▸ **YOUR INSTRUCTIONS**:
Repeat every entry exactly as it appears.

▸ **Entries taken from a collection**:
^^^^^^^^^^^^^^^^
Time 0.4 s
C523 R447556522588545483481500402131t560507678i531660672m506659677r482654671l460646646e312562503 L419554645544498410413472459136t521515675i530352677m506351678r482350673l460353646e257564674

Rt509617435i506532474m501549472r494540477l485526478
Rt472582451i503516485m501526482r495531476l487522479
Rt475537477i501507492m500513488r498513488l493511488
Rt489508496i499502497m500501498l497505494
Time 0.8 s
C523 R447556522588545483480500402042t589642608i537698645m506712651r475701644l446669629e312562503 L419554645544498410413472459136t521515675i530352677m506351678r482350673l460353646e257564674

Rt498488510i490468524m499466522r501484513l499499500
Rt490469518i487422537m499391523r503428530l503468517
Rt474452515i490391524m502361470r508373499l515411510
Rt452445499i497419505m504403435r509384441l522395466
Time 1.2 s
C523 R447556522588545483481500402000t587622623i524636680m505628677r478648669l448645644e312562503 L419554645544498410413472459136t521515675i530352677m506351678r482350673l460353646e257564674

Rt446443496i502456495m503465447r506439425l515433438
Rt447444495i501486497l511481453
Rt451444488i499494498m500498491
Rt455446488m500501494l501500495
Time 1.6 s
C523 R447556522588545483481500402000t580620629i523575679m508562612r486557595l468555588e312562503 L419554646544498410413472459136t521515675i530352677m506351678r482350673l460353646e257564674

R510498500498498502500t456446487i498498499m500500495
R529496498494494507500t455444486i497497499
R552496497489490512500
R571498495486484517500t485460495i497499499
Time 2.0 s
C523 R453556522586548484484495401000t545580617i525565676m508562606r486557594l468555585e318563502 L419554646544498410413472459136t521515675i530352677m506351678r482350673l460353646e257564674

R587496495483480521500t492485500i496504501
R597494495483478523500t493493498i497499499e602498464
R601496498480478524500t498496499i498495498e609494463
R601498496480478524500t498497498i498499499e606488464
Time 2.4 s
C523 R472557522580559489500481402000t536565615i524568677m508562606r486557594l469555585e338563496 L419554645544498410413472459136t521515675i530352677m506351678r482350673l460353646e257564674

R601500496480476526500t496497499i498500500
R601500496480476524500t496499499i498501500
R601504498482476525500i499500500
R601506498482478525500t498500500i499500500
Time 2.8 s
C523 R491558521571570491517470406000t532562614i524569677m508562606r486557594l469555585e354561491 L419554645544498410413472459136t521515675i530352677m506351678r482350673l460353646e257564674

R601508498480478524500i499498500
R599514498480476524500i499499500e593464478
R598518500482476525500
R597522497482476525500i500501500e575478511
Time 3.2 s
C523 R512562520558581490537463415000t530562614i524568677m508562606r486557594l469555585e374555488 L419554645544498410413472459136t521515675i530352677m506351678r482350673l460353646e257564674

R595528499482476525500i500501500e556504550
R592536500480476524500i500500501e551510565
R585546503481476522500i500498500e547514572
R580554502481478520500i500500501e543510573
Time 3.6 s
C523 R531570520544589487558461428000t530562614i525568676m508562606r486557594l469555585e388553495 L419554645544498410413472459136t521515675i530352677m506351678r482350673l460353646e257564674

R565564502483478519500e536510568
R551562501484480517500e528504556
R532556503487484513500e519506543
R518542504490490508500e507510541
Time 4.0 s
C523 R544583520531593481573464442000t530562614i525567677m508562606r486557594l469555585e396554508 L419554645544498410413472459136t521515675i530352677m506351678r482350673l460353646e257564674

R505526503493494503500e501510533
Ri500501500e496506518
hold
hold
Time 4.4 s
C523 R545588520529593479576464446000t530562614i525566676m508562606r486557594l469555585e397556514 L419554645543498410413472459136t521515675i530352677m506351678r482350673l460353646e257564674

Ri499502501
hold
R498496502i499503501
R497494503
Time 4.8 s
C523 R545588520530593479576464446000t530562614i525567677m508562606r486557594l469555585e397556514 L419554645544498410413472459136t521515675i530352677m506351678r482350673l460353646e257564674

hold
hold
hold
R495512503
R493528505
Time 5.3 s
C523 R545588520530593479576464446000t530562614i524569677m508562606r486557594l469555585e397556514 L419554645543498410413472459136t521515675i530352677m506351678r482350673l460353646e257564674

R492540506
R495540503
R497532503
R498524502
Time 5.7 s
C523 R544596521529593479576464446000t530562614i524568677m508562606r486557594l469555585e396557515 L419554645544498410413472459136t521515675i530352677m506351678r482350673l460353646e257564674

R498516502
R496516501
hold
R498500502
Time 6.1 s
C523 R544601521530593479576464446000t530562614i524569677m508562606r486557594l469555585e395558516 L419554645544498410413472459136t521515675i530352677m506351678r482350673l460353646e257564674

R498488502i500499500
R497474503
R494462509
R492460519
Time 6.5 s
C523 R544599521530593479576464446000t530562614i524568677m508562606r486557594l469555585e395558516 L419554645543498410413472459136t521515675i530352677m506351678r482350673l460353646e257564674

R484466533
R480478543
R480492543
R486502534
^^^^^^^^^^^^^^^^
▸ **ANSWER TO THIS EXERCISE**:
Time 0.4 s
C523 R447556522588545483481500402131t560507678i531660672m506659677r482654671l460646646e312562503 L419554645544498410413472459136t521515675i530352677m506351678r482350673l460353646e257564674

Rt509617435i506532474m501549472r494540477l485526478
Rt472582451i503516485m501526482r495531476l487522479
Rt475537477i501507492m500513488r498513488l493511488
Rt489508496i499502497m500501498l497505494
Time 0.8 s
C523 R447556522588545483480500402042t589642608i537698645m506712651r475701644l446669629e312562503 L419554645544498410413472459136t521515675i530352677m506351678r482350673l460353646e257564674

Rt498488510i490468524m499466522r501484513l499499500
Rt490469518i487422537m499391523r503428530l503468517
Rt474452515i490391524m502361470r508373499l515411510
Rt452445499i497419505m504403435r509384441l522395466
Time 1.2 s
C523 R447556522588545483481500402000t587622623i524636680m505628677r478648669l448645644e312562503 L419554645544498410413472459136t521515675i530352677m506351678r482350673l460353646e257564674

Rt446443496i502456495m503465447r506439425l515433438
Rt447444495i501486497l511481453
Rt451444488i499494498m500498491
Rt455446488m500501494l501500495
Time 1.6 s
C523 R447556522588545483481500402000t580620629i523575679m508562612r486557595l468555588e312562503 L419554646544498410413472459136t521515675i530352677m506351678r482350673l460353646e257564674

R510498500498498502500t456446487i498498499m500500495
R529496498494494507500t455444486i497497499
R552496497489490512500
R571498495486484517500t485460495i497499499
Time 2.0 s
C523 R453556522586548484484495401000t545580617i525565676m508562606r486557594l468555585e318563502 L419554646544498410413472459136t521515675i530352677m506351678r482350673l460353646e257564674

R587496495483480521500t492485500i496504501
R597494495483478523500t493493498i497499499e602498464
R601496498480478524500t498496499i498495498e609494463
R601498496480478524500t498497498i498499499e606488464
Time 2.4 s
C523 R472557522580559489500481402000t536565615i524568677m508562606r486557594l469555585e338563496 L419554645544498410413472459136t521515675i530352677m506351678r482350673l460353646e257564674

R601500496480476526500t496497499i498500500
R601500496480476524500t496499499i498501500
R601504498482476525500i499500500
R601506498482478525500t498500500i499500500
Time 2.8 s
C523 R491558521571570491517470406000t532562614i524569677m508562606r486557594l469555585e354561491 L419554645544498410413472459136t521515675i530352677m506351678r482350673l460353646e257564674

R601508498480478524500i499498500
R599514498480476524500i499499500e593464478
R598518500482476525500
R597522497482476525500i500501500e575478511
Time 3.2 s
C523 R512562520558581490537463415000t530562614i524568677m508562606r486557594l469555585e374555488 L419554645544498410413472459136t521515675i530352677m506351678r482350673l460353646e257564674

R595528499482476525500i500501500e556504550
R592536500480476524500i500500501e551510565
R585546503481476522500i500498500e547514572
R580554502481478520500i500500501e543510573
Time 3.6 s
C523 R531570520544589487558461428000t530562614i525568676m508562606r486557594l469555585e388553495 L419554645544498410413472459136t521515675i530352677m506351678r482350673l460353646e257564674

R565564502483478519500e536510568
R551562501484480517500e528504556
R532556503487484513500e519506543
R518542504490490508500e507510541
Time 4.0 s
C523 R544583520531593481573464442000t530562614i525567677m508562606r486557594l469555585e396554508 L419554645544498410413472459136t521515675i530352677m506351678r482350673l460353646e257564674

R505526503493494503500e501510533
Ri500501500e496506518
hold
hold
Time 4.4 s
C523 R545588520529593479576464446000t530562614i525566676m508562606r486557594l469555585e397556514 L419554645543498410413472459136t521515675i530352677m506351678r482350673l460353646e257564674

Ri499502501
hold
R498496502i499503501
R497494503
Time 4.8 s
C523 R545588520530593479576464446000t530562614i525567677m508562606r486557594l469555585e397556514 L419554645544498410413472459136t521515675i530352677m506351678r482350673l460353646e257564674

hold
hold
hold
R495512503
R493528505
Time 5.3 s
C523 R545588520530593479576464446000t530562614i524569677m508562606r486557594l469555585e397556514 L419554645543498410413472459136t521515675i530352677m506351678r482350673l460353646e257564674

R492540506
R495540503
R497532503
R498524502
Time 5.7 s
C523 R544596521529593479576464446000t530562614i524568677m508562606r486557594l469555585e396557515 L419554645544498410413472459136t521515675i530352677m506351678r482350673l460353646e257564674

R498516502
R496516501
hold
R498500502
Time 6.1 s
C523 R544601521530593479576464446000t530562614i524569677m508562606r486557594l469555585e395558516 L419554645544498410413472459136t521515675i530352677m506351678r482350673l460353646e257564674

R498488502i500499500
R497474503
R494462509
R492460519
Time 6.5 s
C523 R544599521530593479576464446000t530562614i524568677m508562606r486557594l469555585e395558516 L419554645543498410413472459136t521515675i530352677m506351678r482350673l460353646e257564674

R484466533
R480478543
R480492543
R486502534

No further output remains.